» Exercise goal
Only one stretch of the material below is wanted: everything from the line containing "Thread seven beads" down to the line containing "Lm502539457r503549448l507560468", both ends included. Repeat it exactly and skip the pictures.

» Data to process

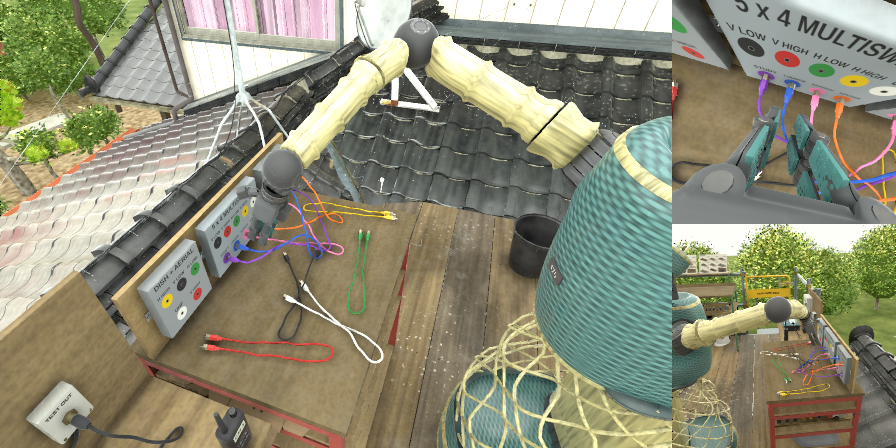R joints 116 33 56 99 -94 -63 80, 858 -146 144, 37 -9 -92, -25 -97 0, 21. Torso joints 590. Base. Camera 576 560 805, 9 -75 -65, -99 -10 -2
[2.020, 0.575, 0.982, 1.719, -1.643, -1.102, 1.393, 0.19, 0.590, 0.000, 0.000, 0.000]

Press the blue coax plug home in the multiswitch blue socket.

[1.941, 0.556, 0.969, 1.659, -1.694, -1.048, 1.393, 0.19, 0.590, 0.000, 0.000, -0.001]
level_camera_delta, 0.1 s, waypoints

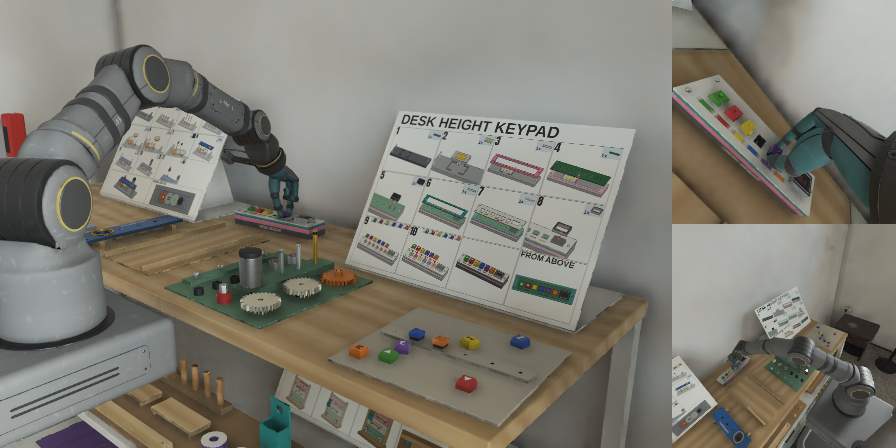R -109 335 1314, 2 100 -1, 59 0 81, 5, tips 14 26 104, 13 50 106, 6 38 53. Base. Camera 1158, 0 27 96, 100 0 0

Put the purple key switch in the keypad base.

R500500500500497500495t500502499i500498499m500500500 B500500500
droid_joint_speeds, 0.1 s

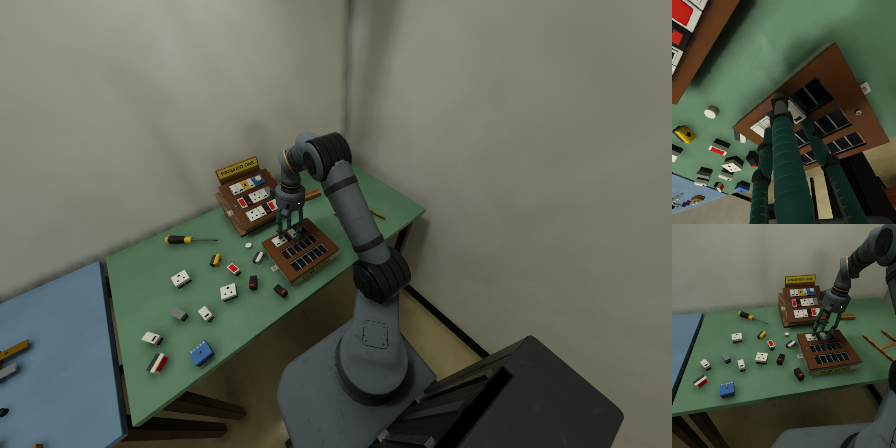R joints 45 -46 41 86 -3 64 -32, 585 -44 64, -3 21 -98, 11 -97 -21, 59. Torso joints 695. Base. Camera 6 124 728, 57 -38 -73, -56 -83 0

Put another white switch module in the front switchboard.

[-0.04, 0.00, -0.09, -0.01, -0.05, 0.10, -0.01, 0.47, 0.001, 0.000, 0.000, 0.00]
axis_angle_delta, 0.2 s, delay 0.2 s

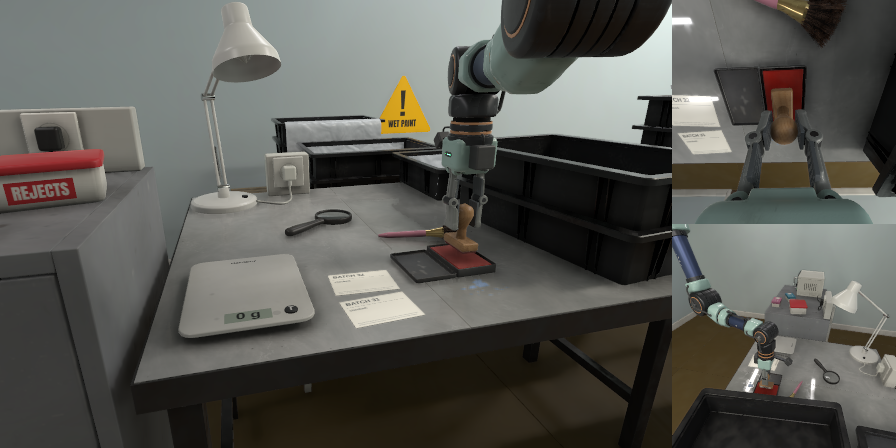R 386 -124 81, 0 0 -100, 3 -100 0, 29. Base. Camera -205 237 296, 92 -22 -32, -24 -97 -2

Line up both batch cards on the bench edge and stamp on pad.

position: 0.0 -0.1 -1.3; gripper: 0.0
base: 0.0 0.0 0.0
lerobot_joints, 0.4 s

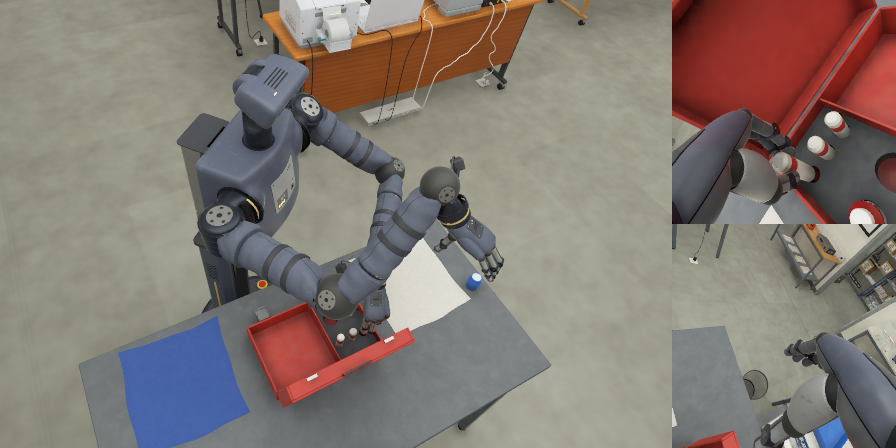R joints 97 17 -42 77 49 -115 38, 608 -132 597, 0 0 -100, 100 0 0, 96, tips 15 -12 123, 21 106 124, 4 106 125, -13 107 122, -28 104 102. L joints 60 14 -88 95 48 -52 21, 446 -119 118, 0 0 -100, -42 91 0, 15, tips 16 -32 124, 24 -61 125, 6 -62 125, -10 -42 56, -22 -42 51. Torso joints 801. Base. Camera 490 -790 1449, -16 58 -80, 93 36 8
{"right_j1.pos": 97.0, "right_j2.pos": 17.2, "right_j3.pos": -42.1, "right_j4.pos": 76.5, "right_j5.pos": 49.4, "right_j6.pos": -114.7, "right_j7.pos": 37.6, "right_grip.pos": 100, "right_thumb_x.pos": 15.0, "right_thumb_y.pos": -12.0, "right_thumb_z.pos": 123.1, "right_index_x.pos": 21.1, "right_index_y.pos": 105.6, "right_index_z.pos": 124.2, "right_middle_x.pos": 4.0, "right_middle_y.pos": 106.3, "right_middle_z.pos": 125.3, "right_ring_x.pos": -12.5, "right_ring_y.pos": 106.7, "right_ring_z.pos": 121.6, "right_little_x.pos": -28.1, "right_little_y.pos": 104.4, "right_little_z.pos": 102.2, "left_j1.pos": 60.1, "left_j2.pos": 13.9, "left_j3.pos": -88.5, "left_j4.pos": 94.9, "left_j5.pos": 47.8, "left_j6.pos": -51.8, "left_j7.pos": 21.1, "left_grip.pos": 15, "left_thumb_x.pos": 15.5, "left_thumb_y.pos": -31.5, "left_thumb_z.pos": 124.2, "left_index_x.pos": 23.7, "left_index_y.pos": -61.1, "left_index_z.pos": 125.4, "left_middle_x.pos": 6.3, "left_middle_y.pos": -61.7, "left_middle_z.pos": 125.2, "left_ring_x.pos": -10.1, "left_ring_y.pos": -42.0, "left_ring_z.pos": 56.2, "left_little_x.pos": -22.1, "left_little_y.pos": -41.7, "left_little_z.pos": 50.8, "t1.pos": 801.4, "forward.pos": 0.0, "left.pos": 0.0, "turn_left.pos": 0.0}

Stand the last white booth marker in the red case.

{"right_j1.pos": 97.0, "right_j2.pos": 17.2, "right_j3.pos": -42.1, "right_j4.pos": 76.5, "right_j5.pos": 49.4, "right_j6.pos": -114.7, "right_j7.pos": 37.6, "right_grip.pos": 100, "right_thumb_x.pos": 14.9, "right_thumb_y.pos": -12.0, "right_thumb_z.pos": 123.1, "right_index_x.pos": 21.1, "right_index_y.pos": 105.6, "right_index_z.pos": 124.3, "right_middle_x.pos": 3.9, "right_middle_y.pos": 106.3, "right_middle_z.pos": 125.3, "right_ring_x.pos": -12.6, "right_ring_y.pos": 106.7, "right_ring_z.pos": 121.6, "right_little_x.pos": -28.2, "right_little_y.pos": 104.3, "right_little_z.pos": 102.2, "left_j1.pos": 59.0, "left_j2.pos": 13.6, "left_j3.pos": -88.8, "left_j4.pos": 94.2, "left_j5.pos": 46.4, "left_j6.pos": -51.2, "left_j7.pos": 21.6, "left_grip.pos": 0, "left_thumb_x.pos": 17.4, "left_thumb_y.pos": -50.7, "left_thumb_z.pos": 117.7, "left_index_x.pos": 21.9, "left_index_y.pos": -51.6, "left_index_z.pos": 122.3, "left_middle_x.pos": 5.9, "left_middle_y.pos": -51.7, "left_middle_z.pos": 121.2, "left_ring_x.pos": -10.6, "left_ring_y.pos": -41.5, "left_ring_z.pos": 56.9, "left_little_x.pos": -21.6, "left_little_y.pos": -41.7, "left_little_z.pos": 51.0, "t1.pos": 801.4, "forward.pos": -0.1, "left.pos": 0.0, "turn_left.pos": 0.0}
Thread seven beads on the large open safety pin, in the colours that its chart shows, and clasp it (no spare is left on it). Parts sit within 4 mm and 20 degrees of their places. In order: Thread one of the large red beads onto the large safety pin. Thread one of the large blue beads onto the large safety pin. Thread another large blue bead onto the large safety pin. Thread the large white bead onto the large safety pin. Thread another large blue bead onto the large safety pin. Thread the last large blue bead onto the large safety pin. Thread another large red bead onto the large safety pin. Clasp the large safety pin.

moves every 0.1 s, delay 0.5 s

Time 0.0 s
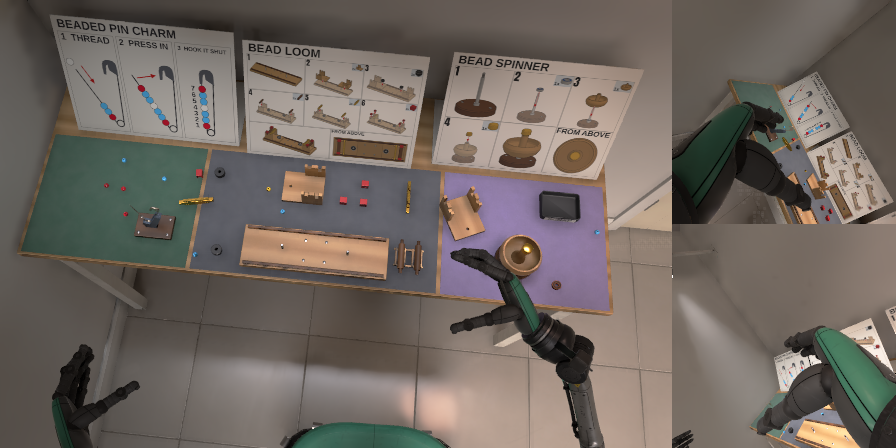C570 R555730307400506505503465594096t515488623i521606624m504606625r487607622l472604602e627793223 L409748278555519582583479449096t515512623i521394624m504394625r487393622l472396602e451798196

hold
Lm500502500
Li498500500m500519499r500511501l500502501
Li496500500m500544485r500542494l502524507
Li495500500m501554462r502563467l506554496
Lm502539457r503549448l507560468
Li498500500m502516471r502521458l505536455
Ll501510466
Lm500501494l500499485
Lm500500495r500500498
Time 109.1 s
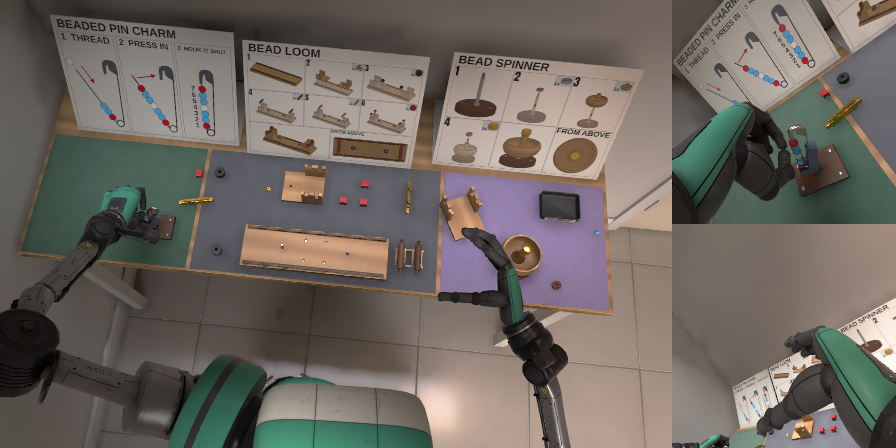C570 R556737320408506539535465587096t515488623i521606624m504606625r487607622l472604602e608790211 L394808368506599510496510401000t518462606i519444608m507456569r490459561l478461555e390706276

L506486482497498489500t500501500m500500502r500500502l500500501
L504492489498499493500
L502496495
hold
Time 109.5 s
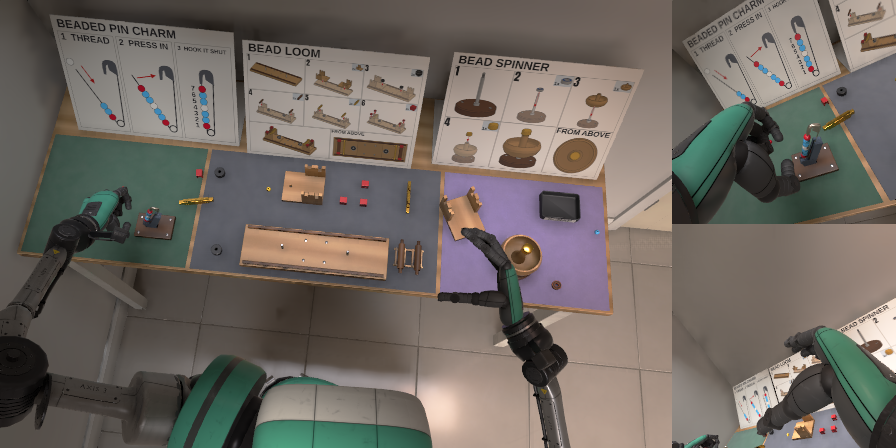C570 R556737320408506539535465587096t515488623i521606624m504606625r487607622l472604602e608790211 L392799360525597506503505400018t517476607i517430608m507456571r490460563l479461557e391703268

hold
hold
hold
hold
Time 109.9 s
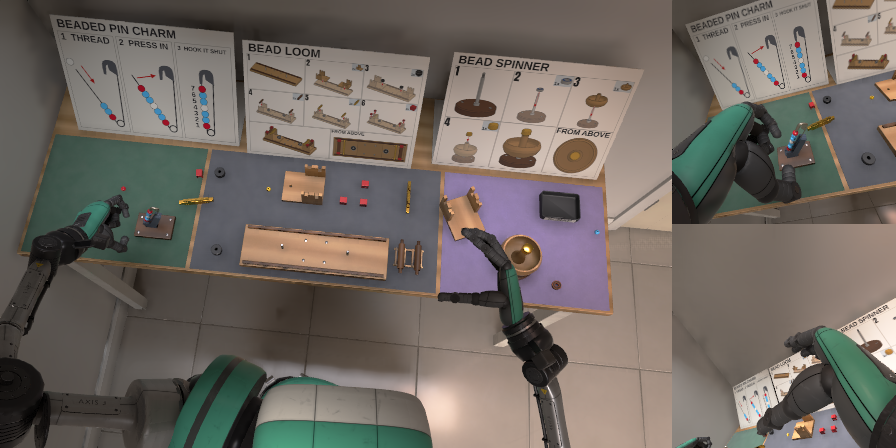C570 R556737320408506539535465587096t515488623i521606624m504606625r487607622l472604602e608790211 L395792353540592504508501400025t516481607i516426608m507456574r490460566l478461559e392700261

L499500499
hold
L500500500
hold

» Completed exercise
Thread seven beads on the large open safety pin, in the colours that its chart shows, and clasp it (no spare is left on it). Parts sit within 4 mm and 20 degrees of their places. In order: Thread one of the large red beads onto the large safety pin. Thread one of the large blue beads onto the large safety pin. Thread another large blue bead onto the large safety pin. Thread the large white bead onto the large safety pin. Thread another large blue bead onto the large safety pin. Thread the last large blue bead onto the large safety pin. Thread another large red bead onto the large safety pin. Clasp the large safety pin.

moves every 0.1 s, delay 0.5 s

Time 0.0 s
C570 R555730307400506505503465594096t515488623i521606624m504606625r487607622l472604602e627793223 L409748278555519582583479449096t515512623i521394624m504394625r487393622l472396602e451798196

hold
Lm500502500
Li498500500m500519499r500511501l500502501
Li496500500m500544485r500542494l502524507
Li495500500m501554462r502563467l506554496
Lm502539457r503549448l507560468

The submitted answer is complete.